The top share index edged higher early on Wednesday, bouncing back from sharp falls in the previous session, boosted by hopes of further quantitative easing in the U.S. and bullish updates from UK corporates.

Retailer Next jumped 5.5 percent, precious metal miner Randgold rose 3.9 percent and satellite provider Inmarsat gained 2.4 percent after all three firms reported upbeat third-quarter trading updates.

London's blue chip index <.FTSE> gained 21.64 points, or 0.4 percent to 5,443.21 by 8:52 a.m., having fallen 2.2 percent on Tuesday after Greece shocked markets by offering a referendum to voters on the recently agreed EU bailout package.

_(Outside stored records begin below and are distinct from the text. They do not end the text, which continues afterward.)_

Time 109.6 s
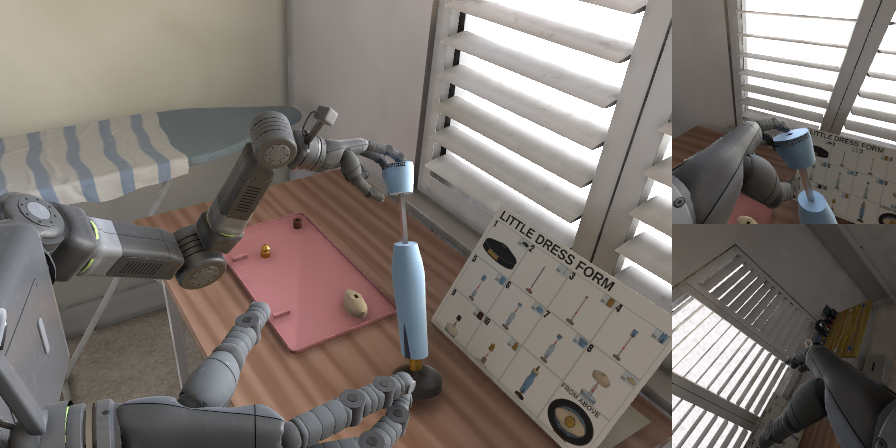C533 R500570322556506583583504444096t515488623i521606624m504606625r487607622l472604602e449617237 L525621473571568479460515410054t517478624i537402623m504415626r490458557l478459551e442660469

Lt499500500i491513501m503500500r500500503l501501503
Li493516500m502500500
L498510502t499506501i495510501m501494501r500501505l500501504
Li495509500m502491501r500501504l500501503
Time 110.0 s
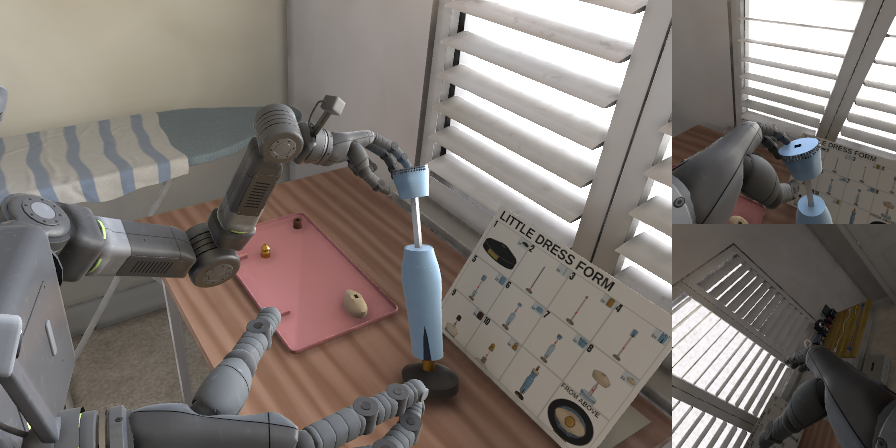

Stocks rose in tandem with U.S. stock index futures ahead of Federal Reserve press conference later on Wednesday.

Traders said investors were hopeful the Fed, which began a two-day policy meeting on Tuesday, could begin to prepare financial markets for further monetary easing, even if it refrains from any new stimulus just yet.

The market is expecting further stimulus will come from the US. The fact that they are discussing it is why the market is better but it has the potential to be sold off quite easily, Martin Dobson, head of trading at Westhouse Securities, said.

A Greece default is not showing in the market and they're really on a knife edge. I'm surprised the market is up. Any gain will be short-lived.

Miners <.FTNMX1770> added most points to the index, rallying in tandem with base metal prices on hope any positive moves by the Fed to ignite growth will drive fresh demand in the sector.

West Africa-focussed miner Randgold Resources was a strong performer after it posted a jump in third-quarter profit, helped by an 80 percent surge in gold production and higher metal prices.

Also boosted by a bullish statement was fashion retailer Next , which shrugged off gloom shrouding the UK economy to keep its full-year profit forecast.

Seymour Pierce said the update was better than most had feared and Next's valuation does not reflect its future growth potential and cash generation, repeating its buy rating on the firm.

Elsewhere, Inmarsat gained after the satellite services provider posts better-then-expected third-quarter results, helped by its LightSquared spectrum sharing deal.

ARM rose 4.1 percent after Hewlett Packard Co unveiled plans to develop extremely low-energy servers, partnering with companies such as chip designers ARM.

Banks <.FTNMX8350> were mixed, with Barclays up 2.1 percent and Royal Bank of Scotland rising 1.4 percent ahead of third-quarter trading update on Thursday.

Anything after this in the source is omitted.